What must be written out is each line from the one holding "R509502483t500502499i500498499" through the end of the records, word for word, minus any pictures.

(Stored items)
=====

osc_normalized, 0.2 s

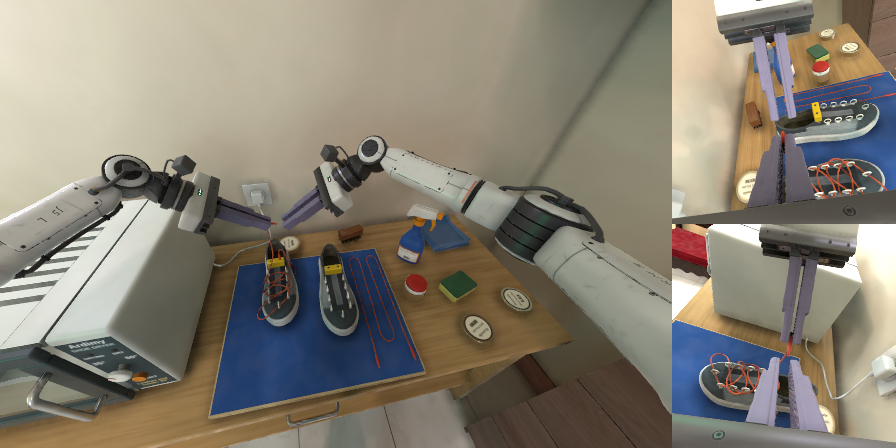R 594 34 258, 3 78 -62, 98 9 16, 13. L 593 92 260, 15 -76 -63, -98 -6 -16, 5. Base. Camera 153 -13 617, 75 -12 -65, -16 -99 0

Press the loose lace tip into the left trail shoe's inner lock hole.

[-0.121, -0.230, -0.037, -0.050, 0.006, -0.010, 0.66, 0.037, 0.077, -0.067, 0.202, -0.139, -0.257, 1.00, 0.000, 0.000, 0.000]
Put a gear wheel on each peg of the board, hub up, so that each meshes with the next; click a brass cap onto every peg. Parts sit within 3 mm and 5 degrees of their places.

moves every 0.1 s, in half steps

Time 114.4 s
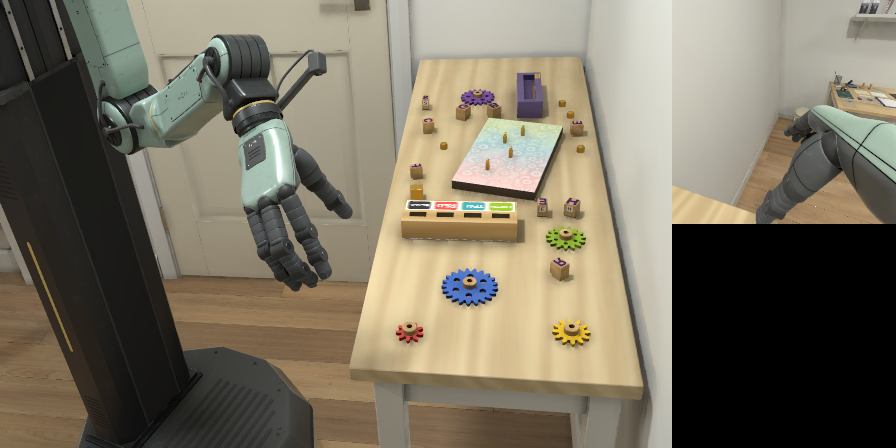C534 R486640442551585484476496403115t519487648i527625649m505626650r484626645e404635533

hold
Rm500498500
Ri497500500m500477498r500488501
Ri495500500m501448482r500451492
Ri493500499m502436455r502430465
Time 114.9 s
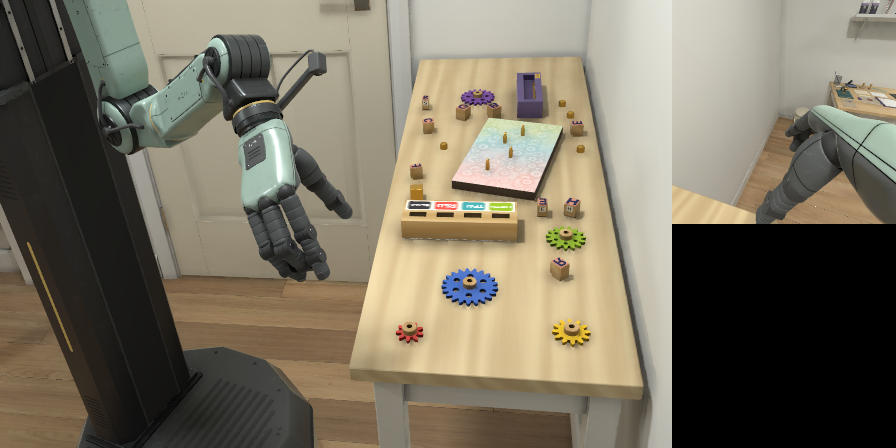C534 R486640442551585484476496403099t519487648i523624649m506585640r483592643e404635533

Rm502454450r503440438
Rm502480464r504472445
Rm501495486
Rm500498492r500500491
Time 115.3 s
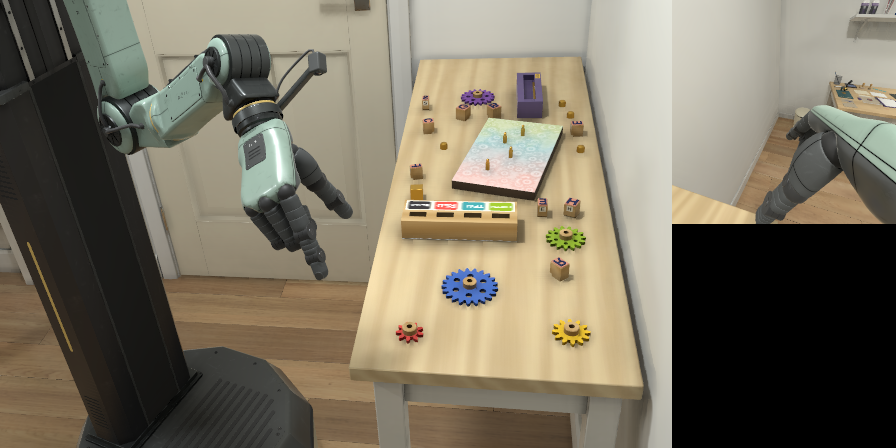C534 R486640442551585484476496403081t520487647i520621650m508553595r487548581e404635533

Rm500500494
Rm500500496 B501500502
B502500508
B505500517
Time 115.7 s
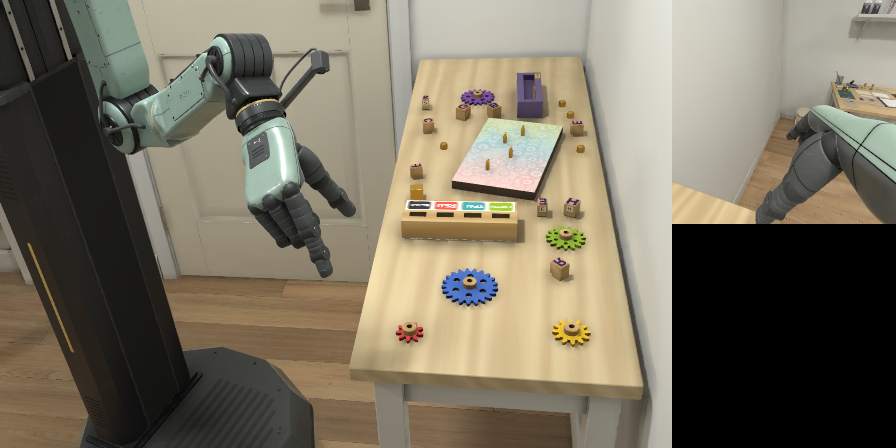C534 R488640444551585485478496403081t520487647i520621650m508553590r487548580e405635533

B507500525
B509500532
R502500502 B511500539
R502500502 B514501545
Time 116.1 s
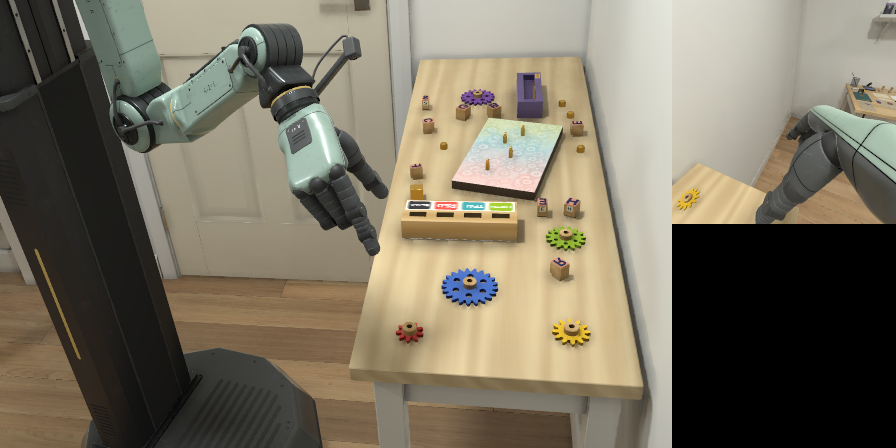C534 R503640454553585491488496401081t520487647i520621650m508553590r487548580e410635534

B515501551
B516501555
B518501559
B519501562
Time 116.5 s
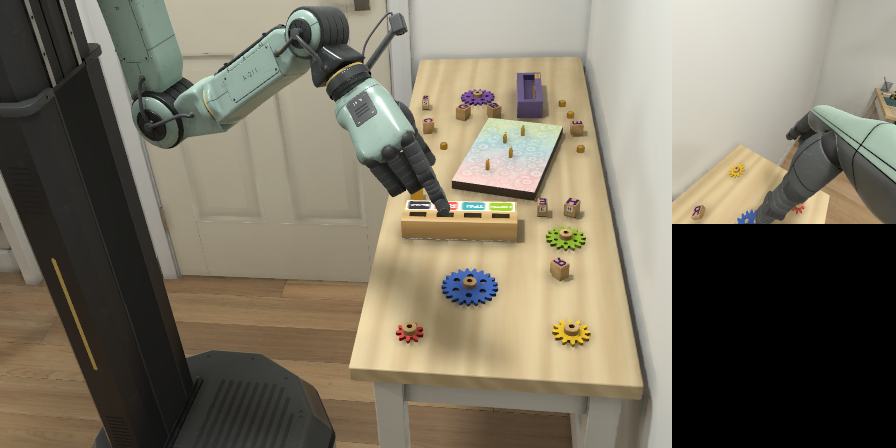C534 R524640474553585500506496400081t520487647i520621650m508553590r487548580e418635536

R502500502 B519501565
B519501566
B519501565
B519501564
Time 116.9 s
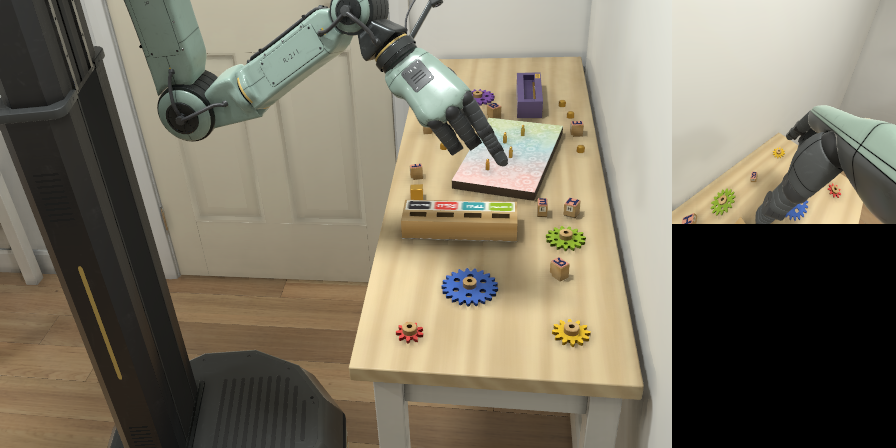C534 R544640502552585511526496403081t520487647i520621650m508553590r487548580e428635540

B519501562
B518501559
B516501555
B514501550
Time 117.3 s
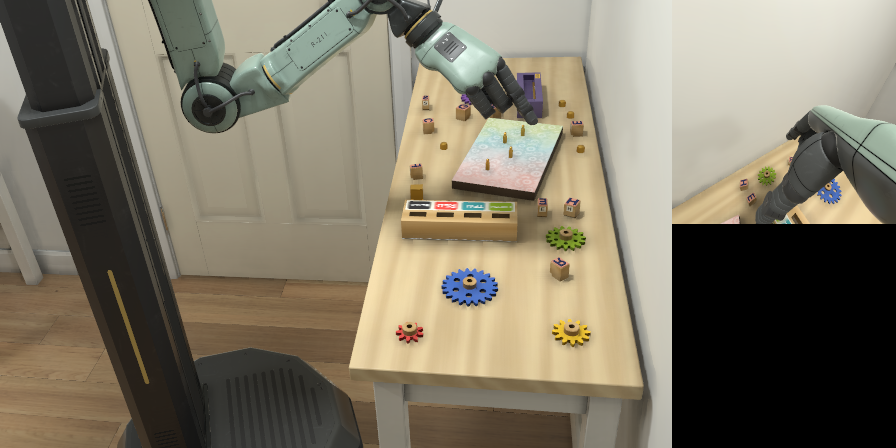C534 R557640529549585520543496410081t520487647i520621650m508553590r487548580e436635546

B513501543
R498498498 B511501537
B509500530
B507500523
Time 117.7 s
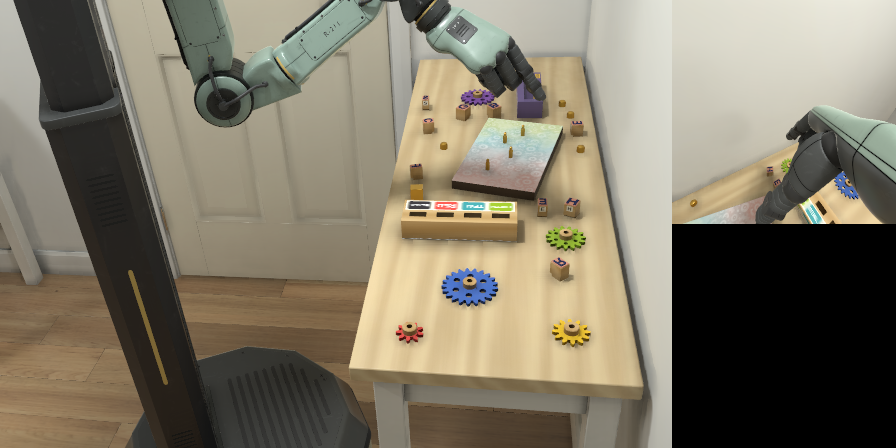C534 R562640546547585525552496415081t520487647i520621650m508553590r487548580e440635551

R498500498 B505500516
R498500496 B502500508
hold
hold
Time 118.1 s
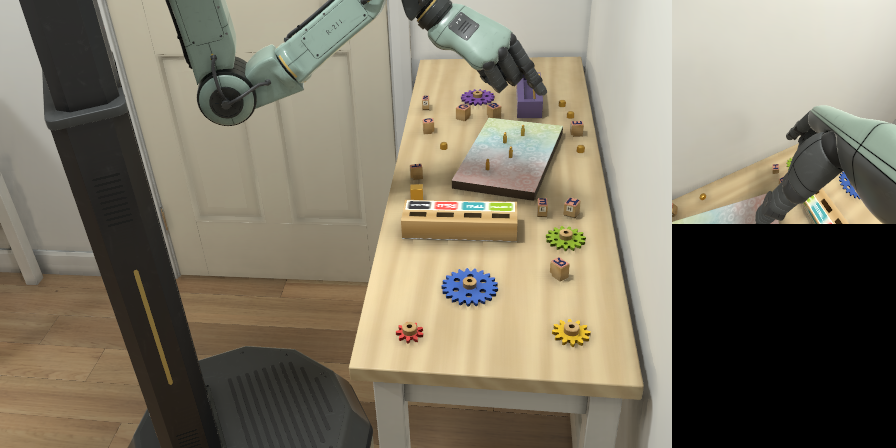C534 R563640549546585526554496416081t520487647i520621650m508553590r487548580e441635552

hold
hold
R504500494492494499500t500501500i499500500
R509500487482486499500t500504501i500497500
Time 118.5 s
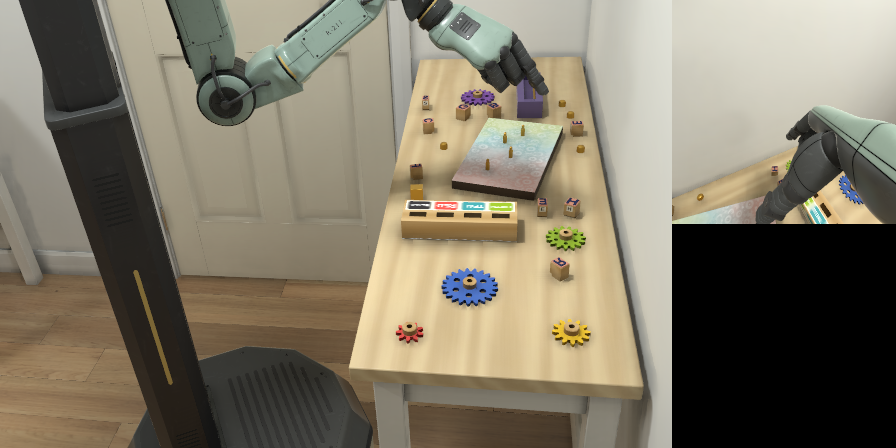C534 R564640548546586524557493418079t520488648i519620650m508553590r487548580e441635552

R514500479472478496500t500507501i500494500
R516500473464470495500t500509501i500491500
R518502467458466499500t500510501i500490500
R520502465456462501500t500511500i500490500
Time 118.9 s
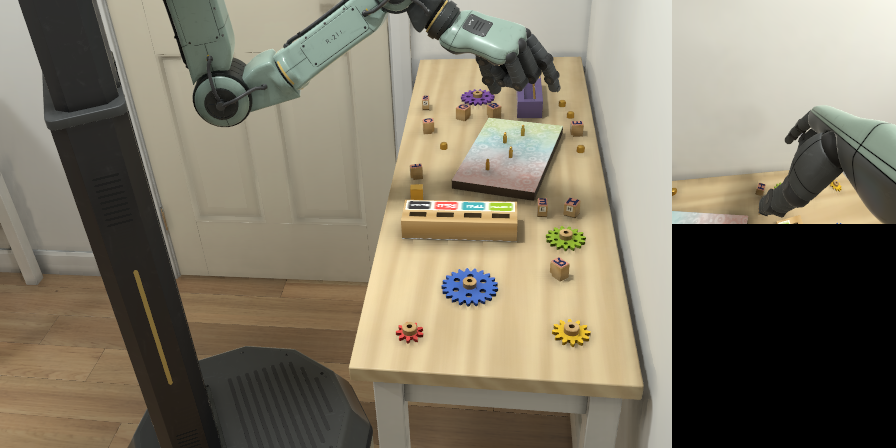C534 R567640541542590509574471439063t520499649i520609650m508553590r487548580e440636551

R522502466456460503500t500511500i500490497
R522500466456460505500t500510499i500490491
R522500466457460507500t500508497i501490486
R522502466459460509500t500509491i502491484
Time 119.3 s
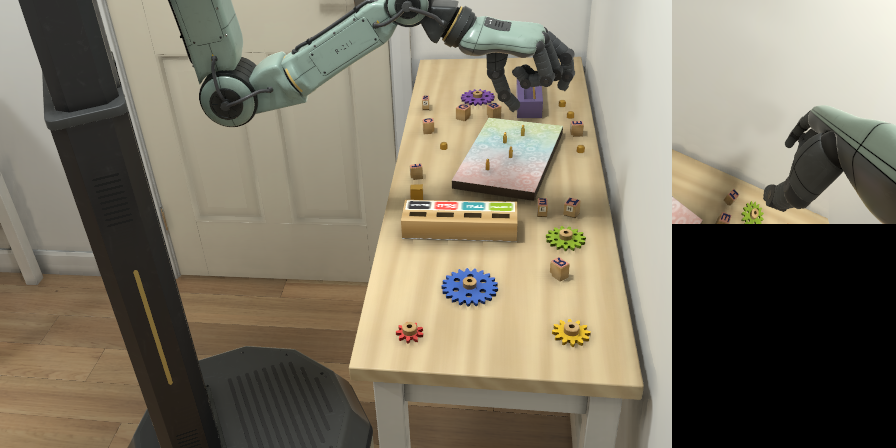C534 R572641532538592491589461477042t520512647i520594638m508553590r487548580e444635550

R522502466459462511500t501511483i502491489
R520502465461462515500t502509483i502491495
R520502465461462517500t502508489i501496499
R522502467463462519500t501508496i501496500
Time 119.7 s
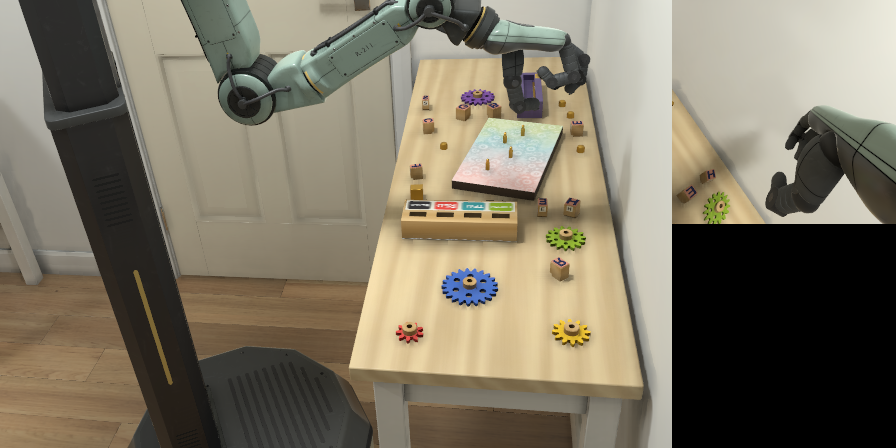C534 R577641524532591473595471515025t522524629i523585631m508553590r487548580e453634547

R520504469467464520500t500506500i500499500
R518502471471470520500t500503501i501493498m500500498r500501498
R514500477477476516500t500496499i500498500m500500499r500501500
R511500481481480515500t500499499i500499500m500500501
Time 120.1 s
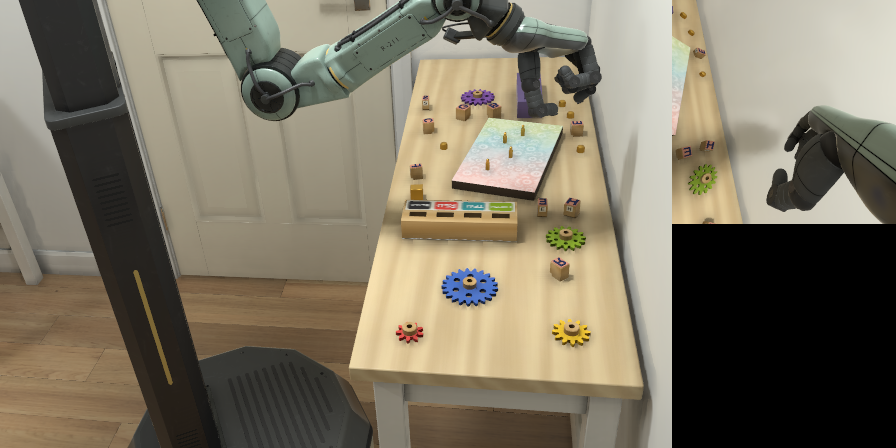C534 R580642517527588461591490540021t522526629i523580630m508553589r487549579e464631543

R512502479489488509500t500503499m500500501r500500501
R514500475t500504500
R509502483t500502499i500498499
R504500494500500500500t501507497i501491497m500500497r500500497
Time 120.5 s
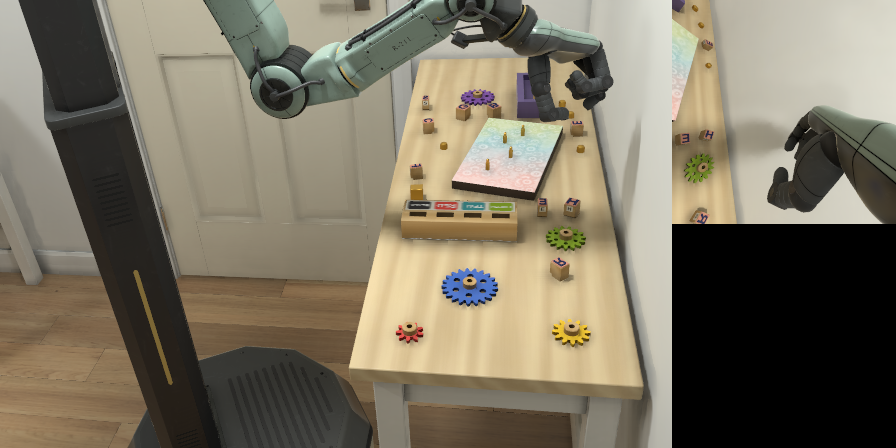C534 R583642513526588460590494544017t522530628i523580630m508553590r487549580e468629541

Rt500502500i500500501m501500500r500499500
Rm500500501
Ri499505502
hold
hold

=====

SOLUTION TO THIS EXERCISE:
R509502483t500502499i500498499
R504500494500500500500t501507497i501491497m500500497r500500497
Time 120.5 s
C534 R583642513526588460590494544017t522530628i523580630m508553590r487549580e468629541

Rt500502500i500500501m501500500r500499500
Rm500500501
Ri499505502
hold
hold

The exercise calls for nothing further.